Karena jihad erat relasinya dengan persoalan zaman, maka metode jihad melalui dakwah fikrah pada masa Muhammad bin Abdul Wahhab, metode jihad dalam bentuk harakah yang dilakukan KH Hasyim Asy’ari, atau jihad dengan angkat bambu runcing pada masa penjajahan sudah saatnya direaktualisasi dalam bentuk jihad kontemporer dengan menunggangi tantangan globalisasi.

Tercatat ada 1,4 juta santri di seluruh Indonesia. Dengan populasi yang cukup besar, santri perlu diarahkan untuk memahami konsep jihad kontemporer. Merespons paham baru yang dibawa oleh siber teknologi dengan mengapresiasi berbagai bentuk kebudayaan lokal untuk menemukan nilai historitas perjuangan. Kemudian santri akan mengambil peran sebagai mujtahid kontemporer untuk keutuhan bangsa dari berbagai ancaman.

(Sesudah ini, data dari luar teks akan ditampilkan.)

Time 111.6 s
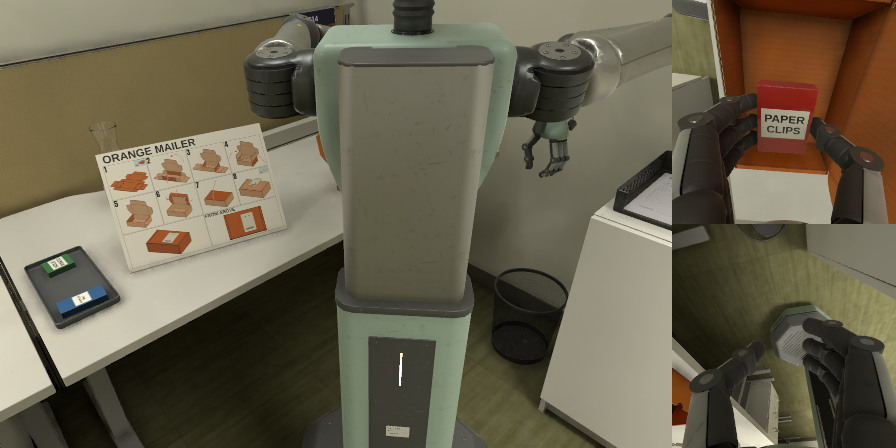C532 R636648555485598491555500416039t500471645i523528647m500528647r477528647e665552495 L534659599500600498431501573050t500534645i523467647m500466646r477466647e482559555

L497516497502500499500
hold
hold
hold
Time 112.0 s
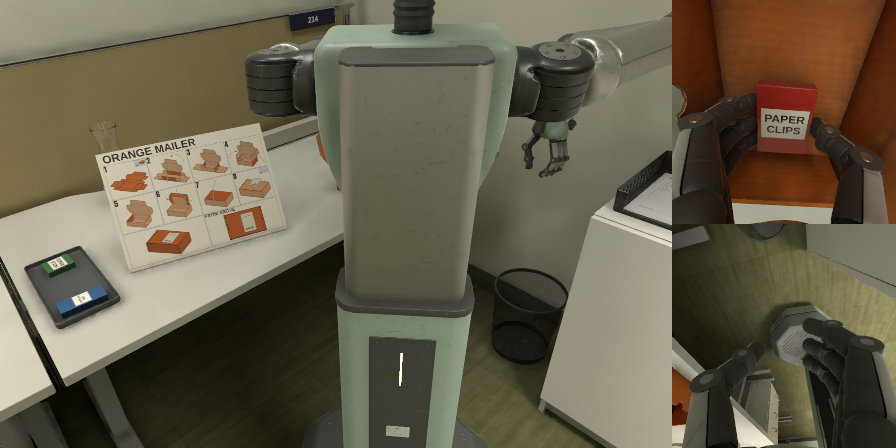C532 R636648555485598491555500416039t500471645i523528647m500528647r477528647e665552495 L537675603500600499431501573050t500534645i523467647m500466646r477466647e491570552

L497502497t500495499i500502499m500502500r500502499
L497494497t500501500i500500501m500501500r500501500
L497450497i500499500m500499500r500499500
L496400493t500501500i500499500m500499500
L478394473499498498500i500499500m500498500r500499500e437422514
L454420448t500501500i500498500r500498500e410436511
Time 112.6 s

Akhirnya, implikasi dari laju zaman tetap keniscayaan dari hakikat perubahan. Semuanya berubah, tidak ada yang statis, santri harus mampu merespons berbagai dampak yang dibawanya. Bangsa memiliki sanad peradaban yang jelas sebagai filterasi dari pada hal tersebut. Kesadaran jihad kebangsaan yang harus kontekstual dengan persoalan zaman perlu dipupuk mulai saat ini. Santri semua memiliki beban moral dan sosial kemasyarakatan. Karena definisi mati yang sebenarnya adalah hidup tanpa beban moral.